Published online by Cambridge University Press: 05 February 2021
They are incompatible with the notions about genre that exist in television. The ‘culture journals’ of Alexander Kluge define themselves deliberately as counterproductions, as draft projects aimed against the dumbing-down tendencies of the medium and the attention deficits that go with it. Instead of reporting on grand cultural events in the same old standardised forms, as is usual in other journals, Kluge opts for variety and interconnectivity (Zusammenhang). In a programmatic statement, he says that the point is ‘[to] develop forms that can survive inside this impossible situation which destroys expression. These will probably be short forms, but ones that produce so many sequences among themselves and rely so much on the technique of variation - which is also a technique of difference - that in this way very simple and extensive things can be retold'.

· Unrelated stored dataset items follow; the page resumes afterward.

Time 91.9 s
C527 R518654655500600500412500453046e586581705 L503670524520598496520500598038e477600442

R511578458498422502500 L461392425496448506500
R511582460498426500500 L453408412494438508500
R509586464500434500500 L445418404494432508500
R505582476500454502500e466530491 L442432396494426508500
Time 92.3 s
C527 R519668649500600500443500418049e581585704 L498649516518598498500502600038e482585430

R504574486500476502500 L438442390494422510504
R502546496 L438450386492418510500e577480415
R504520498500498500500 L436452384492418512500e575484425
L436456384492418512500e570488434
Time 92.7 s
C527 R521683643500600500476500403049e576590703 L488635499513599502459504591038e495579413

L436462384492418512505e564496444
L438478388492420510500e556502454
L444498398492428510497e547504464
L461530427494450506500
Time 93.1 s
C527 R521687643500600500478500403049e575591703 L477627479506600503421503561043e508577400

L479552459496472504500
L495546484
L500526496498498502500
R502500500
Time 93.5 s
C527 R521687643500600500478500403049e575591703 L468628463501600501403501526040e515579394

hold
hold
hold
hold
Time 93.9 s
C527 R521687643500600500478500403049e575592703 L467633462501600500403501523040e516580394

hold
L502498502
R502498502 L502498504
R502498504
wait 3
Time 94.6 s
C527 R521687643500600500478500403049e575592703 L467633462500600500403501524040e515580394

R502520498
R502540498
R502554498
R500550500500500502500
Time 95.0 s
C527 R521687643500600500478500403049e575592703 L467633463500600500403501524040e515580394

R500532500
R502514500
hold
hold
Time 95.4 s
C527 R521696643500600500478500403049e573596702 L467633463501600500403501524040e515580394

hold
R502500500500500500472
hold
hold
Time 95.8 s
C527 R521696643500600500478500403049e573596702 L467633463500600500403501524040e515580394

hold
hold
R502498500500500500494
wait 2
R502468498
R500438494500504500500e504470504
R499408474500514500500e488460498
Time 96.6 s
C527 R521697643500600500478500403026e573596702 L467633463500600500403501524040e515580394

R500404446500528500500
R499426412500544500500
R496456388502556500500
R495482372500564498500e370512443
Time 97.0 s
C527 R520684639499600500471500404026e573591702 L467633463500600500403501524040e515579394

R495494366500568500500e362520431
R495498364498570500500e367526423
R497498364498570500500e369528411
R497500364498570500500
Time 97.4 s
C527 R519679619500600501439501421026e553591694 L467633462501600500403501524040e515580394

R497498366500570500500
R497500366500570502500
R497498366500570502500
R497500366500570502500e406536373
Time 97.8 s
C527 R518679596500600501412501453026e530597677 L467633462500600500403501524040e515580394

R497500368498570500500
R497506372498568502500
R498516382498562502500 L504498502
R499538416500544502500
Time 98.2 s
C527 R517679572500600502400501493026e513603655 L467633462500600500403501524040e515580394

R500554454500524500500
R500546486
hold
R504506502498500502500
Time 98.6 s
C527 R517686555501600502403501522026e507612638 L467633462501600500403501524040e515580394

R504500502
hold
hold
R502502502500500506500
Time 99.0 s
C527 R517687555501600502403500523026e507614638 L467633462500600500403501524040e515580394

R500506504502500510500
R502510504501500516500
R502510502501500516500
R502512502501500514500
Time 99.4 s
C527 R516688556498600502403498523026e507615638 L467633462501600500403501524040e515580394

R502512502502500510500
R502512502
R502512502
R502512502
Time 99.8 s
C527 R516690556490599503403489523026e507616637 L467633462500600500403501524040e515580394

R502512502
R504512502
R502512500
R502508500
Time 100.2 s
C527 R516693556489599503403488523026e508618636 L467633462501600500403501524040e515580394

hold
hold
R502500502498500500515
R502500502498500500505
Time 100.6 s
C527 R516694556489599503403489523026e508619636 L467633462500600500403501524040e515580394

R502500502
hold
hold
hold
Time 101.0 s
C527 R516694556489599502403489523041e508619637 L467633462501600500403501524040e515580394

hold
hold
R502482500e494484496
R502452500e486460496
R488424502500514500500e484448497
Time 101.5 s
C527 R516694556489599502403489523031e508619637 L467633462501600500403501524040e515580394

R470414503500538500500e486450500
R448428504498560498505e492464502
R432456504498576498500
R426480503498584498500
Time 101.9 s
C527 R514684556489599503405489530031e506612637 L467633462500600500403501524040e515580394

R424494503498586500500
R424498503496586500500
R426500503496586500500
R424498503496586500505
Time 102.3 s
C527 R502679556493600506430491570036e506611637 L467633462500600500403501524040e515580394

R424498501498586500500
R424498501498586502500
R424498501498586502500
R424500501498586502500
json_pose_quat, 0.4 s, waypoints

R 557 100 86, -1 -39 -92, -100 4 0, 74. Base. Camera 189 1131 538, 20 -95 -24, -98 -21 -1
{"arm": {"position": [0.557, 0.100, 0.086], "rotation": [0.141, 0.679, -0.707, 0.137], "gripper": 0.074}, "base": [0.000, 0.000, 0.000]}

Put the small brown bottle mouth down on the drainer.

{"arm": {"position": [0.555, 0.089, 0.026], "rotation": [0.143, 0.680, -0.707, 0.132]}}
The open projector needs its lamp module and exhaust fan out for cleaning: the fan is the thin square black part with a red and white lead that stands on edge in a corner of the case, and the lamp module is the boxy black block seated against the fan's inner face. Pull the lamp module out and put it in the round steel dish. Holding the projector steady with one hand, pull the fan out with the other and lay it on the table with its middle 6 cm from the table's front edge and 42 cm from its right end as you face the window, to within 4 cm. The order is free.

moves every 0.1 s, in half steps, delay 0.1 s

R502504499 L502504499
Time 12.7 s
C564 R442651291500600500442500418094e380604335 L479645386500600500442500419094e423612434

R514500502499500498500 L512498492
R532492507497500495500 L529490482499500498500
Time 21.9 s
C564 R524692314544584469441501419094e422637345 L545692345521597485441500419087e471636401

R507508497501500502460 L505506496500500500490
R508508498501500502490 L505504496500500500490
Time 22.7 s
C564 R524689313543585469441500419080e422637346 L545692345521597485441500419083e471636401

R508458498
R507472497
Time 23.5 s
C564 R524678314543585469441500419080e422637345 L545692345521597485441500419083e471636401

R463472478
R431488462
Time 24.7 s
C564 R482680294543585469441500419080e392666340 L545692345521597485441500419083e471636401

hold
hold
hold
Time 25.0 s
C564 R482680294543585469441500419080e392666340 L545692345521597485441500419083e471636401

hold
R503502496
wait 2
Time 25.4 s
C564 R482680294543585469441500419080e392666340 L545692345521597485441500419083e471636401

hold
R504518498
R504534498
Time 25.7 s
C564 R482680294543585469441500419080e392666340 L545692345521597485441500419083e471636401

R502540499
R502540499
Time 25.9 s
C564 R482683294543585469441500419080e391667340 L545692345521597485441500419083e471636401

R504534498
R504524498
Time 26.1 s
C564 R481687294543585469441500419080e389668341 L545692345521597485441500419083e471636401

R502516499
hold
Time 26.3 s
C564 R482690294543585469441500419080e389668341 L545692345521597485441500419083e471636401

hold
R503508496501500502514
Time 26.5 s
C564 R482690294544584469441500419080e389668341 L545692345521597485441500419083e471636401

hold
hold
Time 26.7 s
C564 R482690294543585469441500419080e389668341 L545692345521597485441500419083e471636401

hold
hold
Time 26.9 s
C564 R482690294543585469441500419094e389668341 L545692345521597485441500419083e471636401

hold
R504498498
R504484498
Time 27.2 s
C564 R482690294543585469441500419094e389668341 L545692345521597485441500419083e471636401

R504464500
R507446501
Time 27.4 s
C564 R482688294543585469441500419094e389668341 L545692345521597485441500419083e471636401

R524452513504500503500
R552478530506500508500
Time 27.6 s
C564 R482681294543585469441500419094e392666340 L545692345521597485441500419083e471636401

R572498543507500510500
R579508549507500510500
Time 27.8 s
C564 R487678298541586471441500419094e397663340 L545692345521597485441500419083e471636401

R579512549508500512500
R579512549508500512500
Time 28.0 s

What Kluge is describing here is nothing less than a far-reaching experimental disposition to which, with each programme, a further building block, a further perspective, can be added. To describe, without wanting to pin it down, this spinning out of threads - in principle an unfinished process - this rampant flowering that is rhizoid and undirected, one could speak of an audiovisual essay, particularly since the style of the essay has long ceased to be identical with a genre of its own, but is rather articulated ubiquitously in all sorts of other forms and media. Of course, this concept would only apply to Kluge's films (beginning perhaps with DEUTSCHLAND IM HERBST/GERMANY IN AUTUMN) and television journals, although the theoretical works written jointly with Oskar Negt (I am thinking, for example, of the monumental montage Geschichte und Eigensinn) are also essays on the ‘political economy of the labour force'. And Kluge's narrative prose works, now collected in Chronik der Gefühle, also display numerous essayistic features, above all the repeated overlapping of narration and reflection (and clear references to Montaigne, Musil, Benjamin and Adorno). So we are talking about parts of an overall project that is rooted in the identity of the author. And it is precisely this notion of the author with which Kluge laconically characterises his own praxis: an author is someone who does something autonomous.
There are doubtless authors who use their status as writers or film-makers to mark a separation from their readers and viewers.